OBUSight: Clinically Aligned Generative AI for Ophthalmic Ultrasound Interpretation and Diagnosis.
Authors
Affiliations (10)
Affiliations (10)
- State Key Laboratory of Transvascular Implantation Devices of the Second Affiliated Hospital, Zhejiang University School of Medicine, and Transvascular Implantation Devices Research Institute, Hangzhou, China.
- Zhejiang University, Eye Center of Second Affiliated Hospital, School of Medicine, China, Zhejiang Provincial Key Laboratory of Ophthalmology, Zhejiang Provincial Clinical Research Center for Eye Diseases, Zhejiang Provincial Engineering Institute on Eye Diseases, Hangzhou, China.
- Zhongshan Ophthalmic Center, Sun Yat-sen University, WHO Collaborating Centre for Eye Care and Vision, State Key Laboratory of Ophthalmology, Guangdong Provincial Key Laboratory of Ophthalmology and Visual Science, Guangdong Provincial Clinical Research Center for Ocular Diseases, Guangzhou, China.
- Department of Ophthalmology, National University of Singapore, Singapore, Singapore.
- Singapore Eye Research Institute, Singapore National Eye Centre, Singapore, Singapore.

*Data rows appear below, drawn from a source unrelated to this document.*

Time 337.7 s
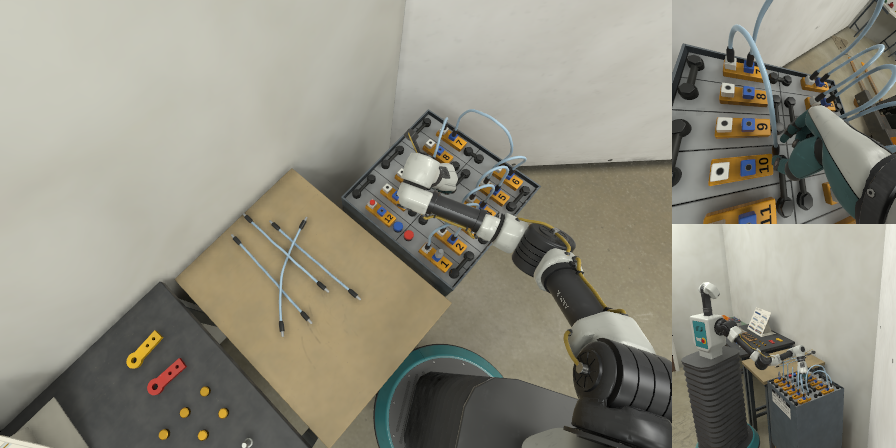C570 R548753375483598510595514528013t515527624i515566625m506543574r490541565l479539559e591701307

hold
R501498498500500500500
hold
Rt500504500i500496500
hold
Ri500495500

- Centre for Innovation and Precision Eye Health, National University of Singapore, Singapore, Singapore.
- Division of Pharmacoepidemiology and Pharmacoeconomics, Department of Medicine, Brigham and Women's Hospital and Harvard Medical School, Boston, Massachusetts, USA.

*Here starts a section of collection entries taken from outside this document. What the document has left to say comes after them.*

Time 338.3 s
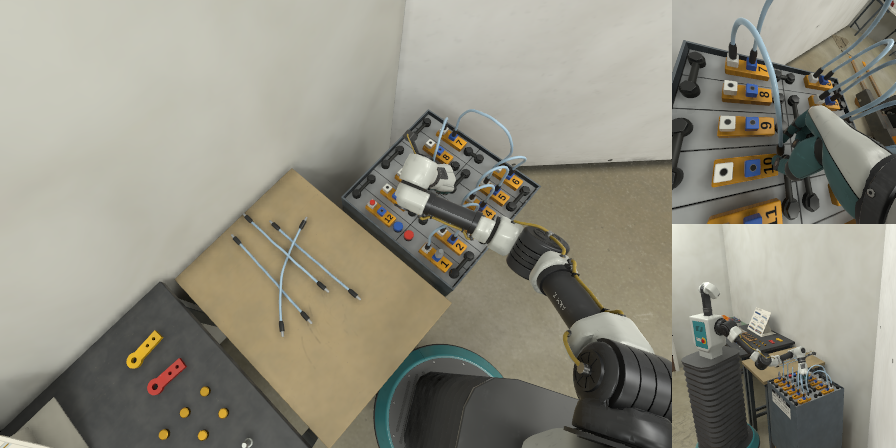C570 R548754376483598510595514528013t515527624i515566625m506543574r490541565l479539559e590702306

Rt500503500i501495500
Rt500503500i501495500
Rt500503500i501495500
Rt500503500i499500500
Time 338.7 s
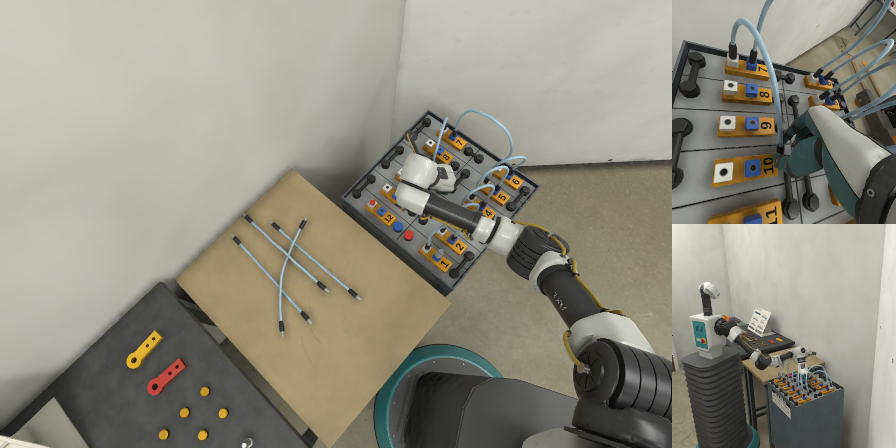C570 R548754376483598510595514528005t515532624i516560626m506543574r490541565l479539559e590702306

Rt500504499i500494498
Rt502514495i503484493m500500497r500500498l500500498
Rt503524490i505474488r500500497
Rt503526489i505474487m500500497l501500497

- Department of Genetics and Biomedical Informatics, Zhongshan School of Medicine, Institute for Frontier Interdisciplinary Research in Health Sciences and Technology, Sun Yat-sen University, Guangzhou, China.
- Hainan Eye Hospital and Key Laboratory of Ophthalmology, Zhongshan Ophthalmic Center, Sun Yat-sen University, Guangzhou, China.

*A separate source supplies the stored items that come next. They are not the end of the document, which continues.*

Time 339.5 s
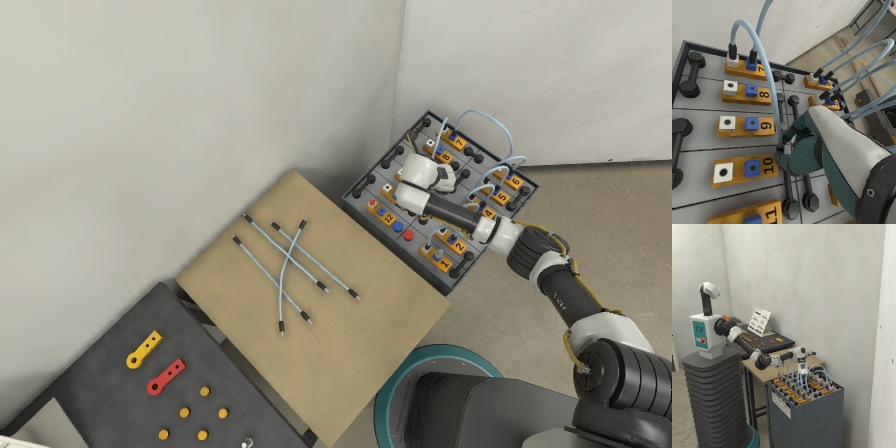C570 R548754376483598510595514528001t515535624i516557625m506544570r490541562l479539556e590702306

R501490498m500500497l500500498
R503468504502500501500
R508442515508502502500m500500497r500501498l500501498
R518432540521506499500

- Liangzhu Laboratory and WeDoctor Cloud, Zhejiang Key Laboratory of Medical Imaging Artificial Intelligence, Hangzhou, China.
Abstract
Ocular B-scan ultrasonography (OBU), widely used for diagnosing posterior segment ocular disorders, poses unique challenges for ophthalmologists in image interpretation. In this study, a clinically aligned generative artificial intelligence (AI) model, OBUSight, was proposed to jointly generate reports and diagnose diseases for comprehensive OBU image interpretation. OBUSight was trained and validated on a large multi-center OBU dataset consisting of 39 654 images and 17 586 corresponding reports from 11 381 patients. By evaluating the quality of generated reports using natural language generation (NLG) metrics and clinical efficacy (CE) metrics, OBUSight outperformed eight state-of-the-art models and demonstrated robust performance across multi-center and multimorbidity validation datasets. The expert rating further indicated that OBUSight can provide clinically aligned reports without major corrections. The ancillary role of OBUSight in enhancing diagnostic efficiency was evaluated by providing ophthalmologists, residents, and ophthalmology students with its generated reports and predicted diagnoses during the diagnostic process. In both retrospective and prospective evaluations, OBUSight significantly outperformed residents and ophthalmology students (all p < 0.05), achieved diagnostic performance comparable to ophthalmologists, and reduced diagnostic time. In conclusion, OBUSight represents a promising AI tool for enhancing diagnostic efficiency in ophthalmic ultrasound practice, especially for less experienced clinicians.